Le Thu, Jul 20, 2023 at 03:00:37PM +0200, Anna-Maria Behnsen a écrit :
> I had also a look at teo. It makes things better but does not solve the
> underlying problem that I see here - please correct me if I missed
> something or if I'm simply wrong:
>
> Yes, the governors have to decide in the end, whether it makes sense to
> stop the tick or not. For this decision, the governors require information
> about the current state of the core and how long nothing has to be done
> propably. At the moment the governors therefore call
> tick_nohz_get_sleep_length(). This checks first whether the tick can be
> stopped. Then it takes into account whether rcu, irq_work, arch_work needs
> the CPU or a timer softirq is pending. If non of this is true, then the
> timers are checked. So tick_nohz_get_sleep_length() isn't only based on
> timers already.

Right but those things (rcu/irq work, etc...) act kind of like timers here
and they should be considered as exceptions.

The timer infrastructure shouldn't take into account the idle activity,
this is really a job for the cpuidle governors.

> The information about the sleep length of the scheduler perspective is
> completely missing in the current existing check for the probable sleep
> length.
>
> Sure, teo takes scheduler utilization into account directly in the
> governor. But for me it is not comprehensible, why the CPU utilization
> check is done after asking for the possible sleep length where timers are
> taken into account. If the CPU is busy anyway, the information generated by
> tick_nohz_next_event() is irrelevant. And when the CPU is not busy, then it
> makes sense to ask for the sleep length also from a timer perspective.
>
> When this CPU utilization check is implemented directly inside the
> governor, every governor has to implement it on it's own. So wouldn't it
> make sense to implement a "how utilized is the CPU out of a scheduler
> perspective" in one place and use this as the first check in
> tick_nohz_get_sleep_length()/tick_nohz_next_event()?
>

Well, beyond that, there might be other situations where the governor may
decide not to stop the tick even if tick_nohz_next_event() says it's possible
to do so. That's the purpose of having that next event as an input among many
others for the cpuidle governors.

As such, calling tmigr_cpu_deactivate() on next tick _evaluation_ time instead of
tick _stop_ time is always going to be problematic.

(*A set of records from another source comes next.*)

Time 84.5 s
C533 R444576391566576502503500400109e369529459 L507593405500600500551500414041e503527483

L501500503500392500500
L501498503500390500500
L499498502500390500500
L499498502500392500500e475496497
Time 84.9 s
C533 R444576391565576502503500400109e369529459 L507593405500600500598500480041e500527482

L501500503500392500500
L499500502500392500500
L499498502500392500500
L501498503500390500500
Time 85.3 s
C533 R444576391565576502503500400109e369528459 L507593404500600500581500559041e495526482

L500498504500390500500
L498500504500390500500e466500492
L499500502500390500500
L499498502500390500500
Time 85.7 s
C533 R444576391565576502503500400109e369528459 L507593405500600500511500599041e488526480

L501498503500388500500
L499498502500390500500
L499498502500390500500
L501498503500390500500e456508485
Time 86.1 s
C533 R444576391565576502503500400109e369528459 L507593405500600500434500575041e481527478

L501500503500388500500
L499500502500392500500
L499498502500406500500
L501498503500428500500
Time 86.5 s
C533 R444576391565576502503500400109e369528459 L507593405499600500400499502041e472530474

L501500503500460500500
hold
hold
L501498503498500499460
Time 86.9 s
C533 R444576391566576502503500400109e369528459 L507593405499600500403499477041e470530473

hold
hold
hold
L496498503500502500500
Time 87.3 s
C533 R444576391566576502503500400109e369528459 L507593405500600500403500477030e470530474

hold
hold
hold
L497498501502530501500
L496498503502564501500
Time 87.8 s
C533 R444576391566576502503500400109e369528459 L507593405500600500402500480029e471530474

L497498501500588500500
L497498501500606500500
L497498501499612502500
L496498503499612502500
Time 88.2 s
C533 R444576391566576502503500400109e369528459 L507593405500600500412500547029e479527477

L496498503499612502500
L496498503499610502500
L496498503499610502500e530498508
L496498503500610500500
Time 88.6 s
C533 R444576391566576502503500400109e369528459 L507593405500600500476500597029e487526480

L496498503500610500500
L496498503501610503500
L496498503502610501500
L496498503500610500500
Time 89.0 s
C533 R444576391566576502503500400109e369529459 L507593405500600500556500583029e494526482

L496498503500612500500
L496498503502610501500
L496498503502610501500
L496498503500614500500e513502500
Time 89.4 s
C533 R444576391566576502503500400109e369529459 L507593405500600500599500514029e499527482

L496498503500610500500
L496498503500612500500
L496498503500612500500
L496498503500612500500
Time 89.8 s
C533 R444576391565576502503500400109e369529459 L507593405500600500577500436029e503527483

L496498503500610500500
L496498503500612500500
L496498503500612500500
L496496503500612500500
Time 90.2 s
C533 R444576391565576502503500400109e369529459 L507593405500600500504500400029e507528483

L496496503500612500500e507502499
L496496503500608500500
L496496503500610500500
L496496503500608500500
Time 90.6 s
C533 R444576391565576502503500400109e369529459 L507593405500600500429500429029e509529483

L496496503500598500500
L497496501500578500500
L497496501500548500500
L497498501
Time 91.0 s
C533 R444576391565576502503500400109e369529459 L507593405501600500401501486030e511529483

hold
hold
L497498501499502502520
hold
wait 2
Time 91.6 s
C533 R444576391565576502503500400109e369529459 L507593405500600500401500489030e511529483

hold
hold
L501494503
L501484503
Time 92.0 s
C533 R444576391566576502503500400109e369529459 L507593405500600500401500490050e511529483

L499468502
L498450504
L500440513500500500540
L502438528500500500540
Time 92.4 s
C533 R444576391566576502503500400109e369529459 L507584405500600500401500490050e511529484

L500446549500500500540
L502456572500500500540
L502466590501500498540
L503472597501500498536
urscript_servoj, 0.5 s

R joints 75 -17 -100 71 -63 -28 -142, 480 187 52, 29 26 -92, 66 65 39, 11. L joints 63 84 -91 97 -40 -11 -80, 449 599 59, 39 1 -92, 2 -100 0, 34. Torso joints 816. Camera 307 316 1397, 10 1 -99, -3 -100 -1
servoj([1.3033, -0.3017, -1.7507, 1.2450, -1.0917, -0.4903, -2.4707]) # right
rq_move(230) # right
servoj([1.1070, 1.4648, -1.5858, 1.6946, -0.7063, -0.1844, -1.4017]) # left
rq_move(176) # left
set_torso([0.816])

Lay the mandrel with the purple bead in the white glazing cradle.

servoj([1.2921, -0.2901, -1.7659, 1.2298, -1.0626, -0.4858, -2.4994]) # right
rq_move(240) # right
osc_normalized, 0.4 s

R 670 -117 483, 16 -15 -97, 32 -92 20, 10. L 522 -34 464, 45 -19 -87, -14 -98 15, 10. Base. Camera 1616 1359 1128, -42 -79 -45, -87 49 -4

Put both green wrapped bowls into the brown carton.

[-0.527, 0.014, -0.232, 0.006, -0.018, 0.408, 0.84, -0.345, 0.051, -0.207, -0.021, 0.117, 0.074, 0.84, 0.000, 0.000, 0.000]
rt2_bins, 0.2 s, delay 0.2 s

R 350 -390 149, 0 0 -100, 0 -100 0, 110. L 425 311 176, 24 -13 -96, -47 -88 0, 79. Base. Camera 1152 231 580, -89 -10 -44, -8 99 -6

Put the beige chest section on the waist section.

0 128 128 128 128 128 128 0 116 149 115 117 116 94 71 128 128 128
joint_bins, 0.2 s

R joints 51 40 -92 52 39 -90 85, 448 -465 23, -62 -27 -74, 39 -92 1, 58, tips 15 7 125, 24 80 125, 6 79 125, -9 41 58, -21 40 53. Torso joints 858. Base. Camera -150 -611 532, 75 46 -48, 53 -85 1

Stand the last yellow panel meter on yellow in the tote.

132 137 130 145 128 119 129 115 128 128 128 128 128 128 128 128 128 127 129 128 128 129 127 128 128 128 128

Can we fix that and call tmigr_cpu_deactivate() from tick_nohz_stop_tick()
instead? This will change a bit the locking scenario because
tick_nohz_stop_tick() doesn't hold the base lock. Is it a problem though?
In the worst case a remote tick happens and handles the earliest timer
for the current CPU while it's between tick_nohz_next_event() and
tick_nohz_stop_tick(), but then the current CPU would just propagate
an earlier deadline than needed. No big deal.

Though I could be overlooking some race or something else making that
not possible of course...

Thanks.